You may claim that your agency is not an agency, but a personal management company, yet the fact remains the New Jersey Division of Consumer Affairs has already stated on the record that National Talent Associates, whose assets you bought and whose advertising, contracts, and business model you copied, was illegal.

National Talent is violating a state law that requires employment and entertainment agencies to register with the state and post a $10,000 bond, [New Jersey Division of Consumer Affairs spokeswoman Rita] Malley said. The company has failed to do either, contending that it operates a business that is not subject to the guidelines, Malley said. (Adam Geller, "Talent Broker Sued By FTC Allegedly Misled Clients," The Record, June 13, 1996, p. b01)

Since there are so many similarities and no known differences between NTA and Kids.com, there is no reason to believe a contention that you are not an employment agency. In any case, if you still believe you are not subject to the laws of New Jersey with respect to the employment agency law, kindly provide me with your legal argument citing state law with particularity, or the name and contact information of your employment attorney or the attorney who approved your company's business plan and can provide a legal argument, and I will discuss this matter with him/her.
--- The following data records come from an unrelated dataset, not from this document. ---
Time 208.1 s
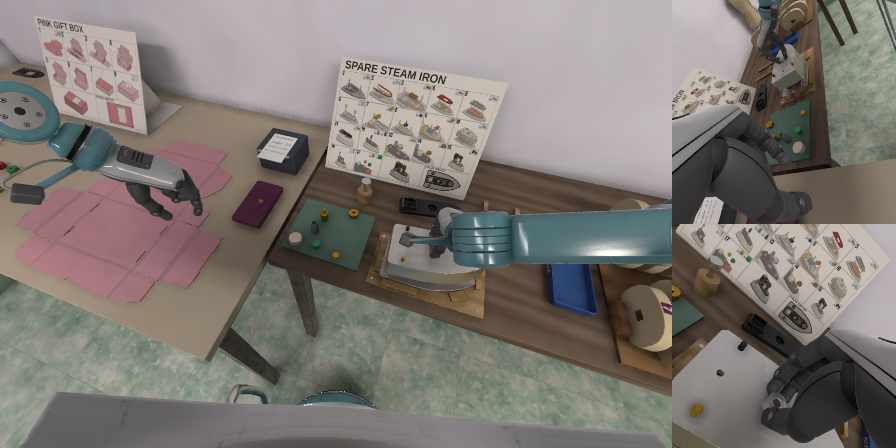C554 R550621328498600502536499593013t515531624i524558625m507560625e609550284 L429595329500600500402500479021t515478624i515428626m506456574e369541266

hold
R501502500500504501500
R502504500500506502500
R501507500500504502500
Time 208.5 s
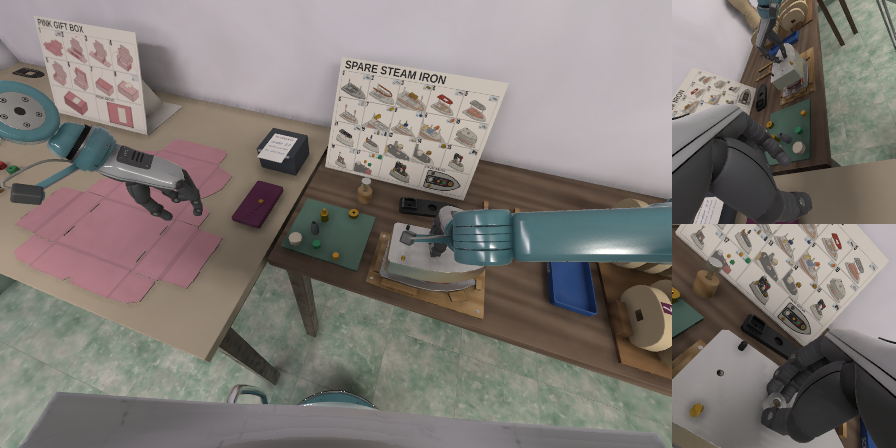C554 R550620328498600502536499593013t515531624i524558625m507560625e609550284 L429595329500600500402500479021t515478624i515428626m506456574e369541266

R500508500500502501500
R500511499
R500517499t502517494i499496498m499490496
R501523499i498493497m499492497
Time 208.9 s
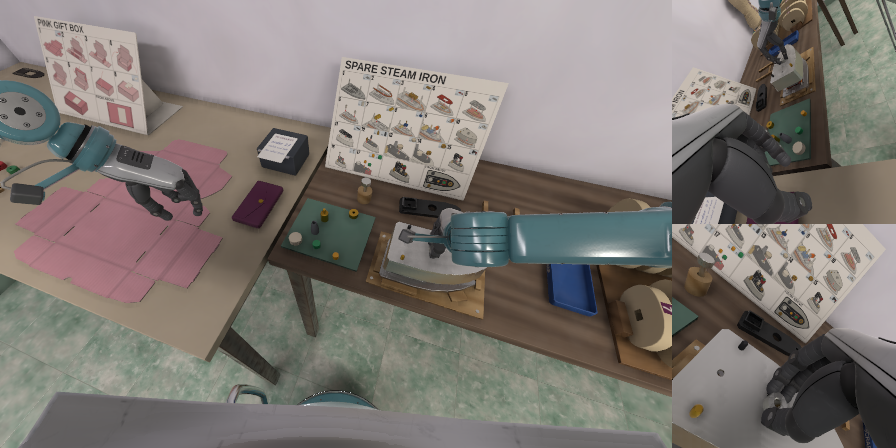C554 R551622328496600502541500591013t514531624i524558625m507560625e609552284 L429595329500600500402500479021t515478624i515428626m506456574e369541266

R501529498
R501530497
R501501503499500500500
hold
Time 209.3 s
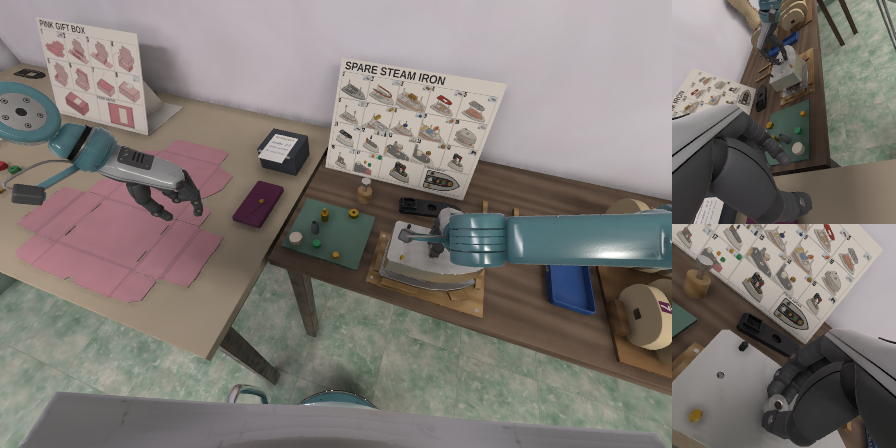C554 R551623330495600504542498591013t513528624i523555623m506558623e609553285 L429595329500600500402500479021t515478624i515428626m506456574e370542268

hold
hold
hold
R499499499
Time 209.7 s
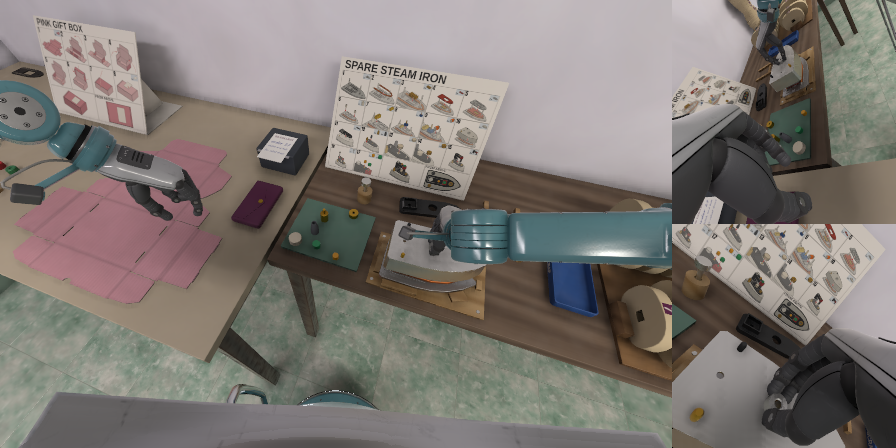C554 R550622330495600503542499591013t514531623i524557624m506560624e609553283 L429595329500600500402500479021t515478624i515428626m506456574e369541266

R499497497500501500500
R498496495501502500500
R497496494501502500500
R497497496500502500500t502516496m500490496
Finally, I believe you and Kids.com have deceived me by misrepresenting your ability to get child models paying work. The statistics for National Talent Associates show that about 99% of those who paid that child modeling agency based in Fairfield, New Jersey did not receive paying work worth the cost of the advance fee; it was obviously a highly egregiously, totally unfair, twisted business.
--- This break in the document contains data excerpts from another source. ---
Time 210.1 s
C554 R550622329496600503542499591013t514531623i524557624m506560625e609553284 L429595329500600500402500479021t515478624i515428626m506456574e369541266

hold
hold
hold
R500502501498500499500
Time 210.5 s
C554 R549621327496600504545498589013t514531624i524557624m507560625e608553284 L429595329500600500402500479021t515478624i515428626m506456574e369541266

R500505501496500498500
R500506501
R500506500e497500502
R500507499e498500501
You have provided me with no statistics to show you are better, and I see no reason to believe you are any better than NTA, especially since Jerry Ashfield's record was a 99% failure rate after working full-time for 30 years as a model agent, and you were not a model agent for one year, let alone 30 years, before you became president of Kids.com. You were just a Certified Public Accountant, a totally unrelated field.

Furthermore, according to your brother and Kids.com CEO Larry Bagwell, you hired to work with you the same people who worked for National Talent Associates, who were equally incompetent with the disastrous 99% failure rate. If they at NTA had a 99% failure rate, why should I believe they at Kids.com don't also have a 99% failure rate?
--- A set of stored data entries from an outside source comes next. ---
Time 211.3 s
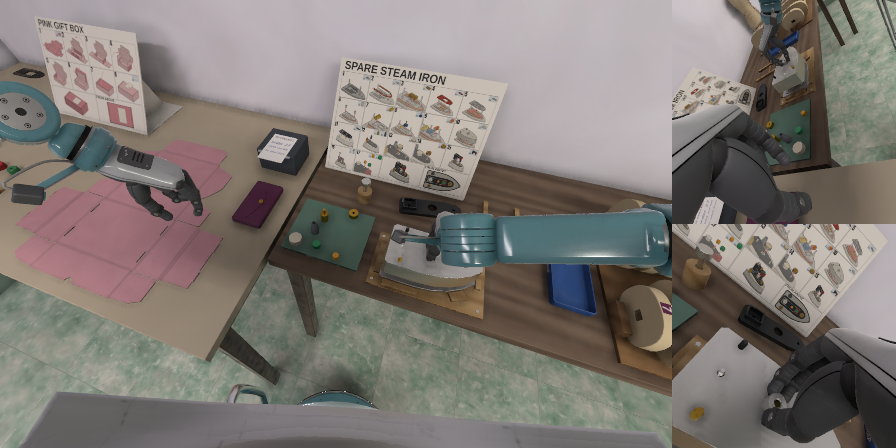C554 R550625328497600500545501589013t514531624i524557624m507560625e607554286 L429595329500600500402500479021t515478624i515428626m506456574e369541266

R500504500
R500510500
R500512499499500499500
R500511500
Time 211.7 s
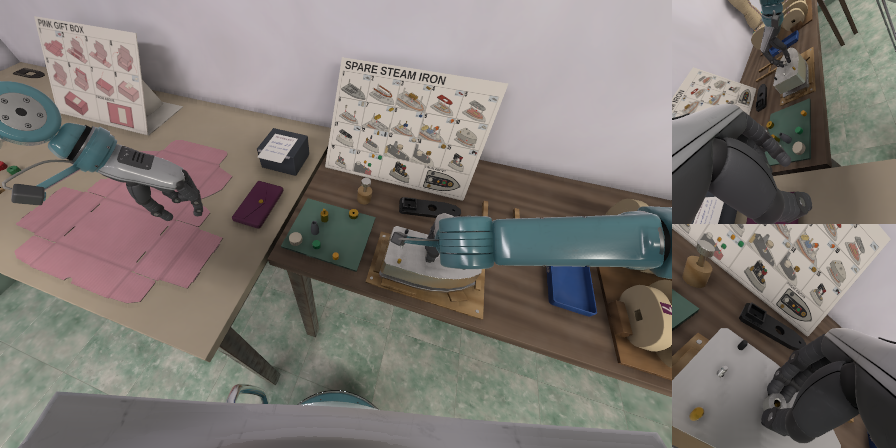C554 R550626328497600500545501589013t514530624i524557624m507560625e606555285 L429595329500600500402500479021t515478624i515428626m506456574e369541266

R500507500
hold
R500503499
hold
Deliberately withholding critical facts is fraud. You deliberately did not provide the material information of your failure rate, even though you knew the FTC recognized this type of material information should be provided to parents as was the case with NTA. Had you provided it, I would not have signed up, and I certainly would not have paid Kids.com $595.00.

In summary, you and Kids.com have misled me from start to finish. You started by lying about how you heard about my child in the first place; you then committed fraud in marketing by omitting your failure rate; you charged fees before my child worked which were illegal; and you don't even have the required employment agency license.

If you do not return all my money in the next seven days, I will proceed to file a complaint with the New Jersey Division of Consumer Affairs for the illegal activities of Kids.com as stated above, and join with other parents who have already filed complaints to build the complaint record against Kids.com at the NJ DCA for the State of New Jersey to take action and enforce the laws of New Jersey. The same with the FTC and possibly the Fairfield Police Department at 973-227-9290 for the Kids.com Fraud and Scheme to Defraud.

I will also consider looking into contacting the media, any outlet from my local news station to Dateline NBC, to do a report on Kids.com. Your business and your fees are totally unjustified, unethical, and illegal. For the vast majority of parents and kids, Kids.com is totally worthless as an investment, and the public should be warned.

Why should you take and keep money you have not earned which should be spent on my child's health and welfare? Why can't you accept the modeling industry's ethical standard for agents and managers that they are not paid unless and until they get a model work? Why should there be a different standard for Kids.com, so you are given money easily, when others have to work hard to earn it?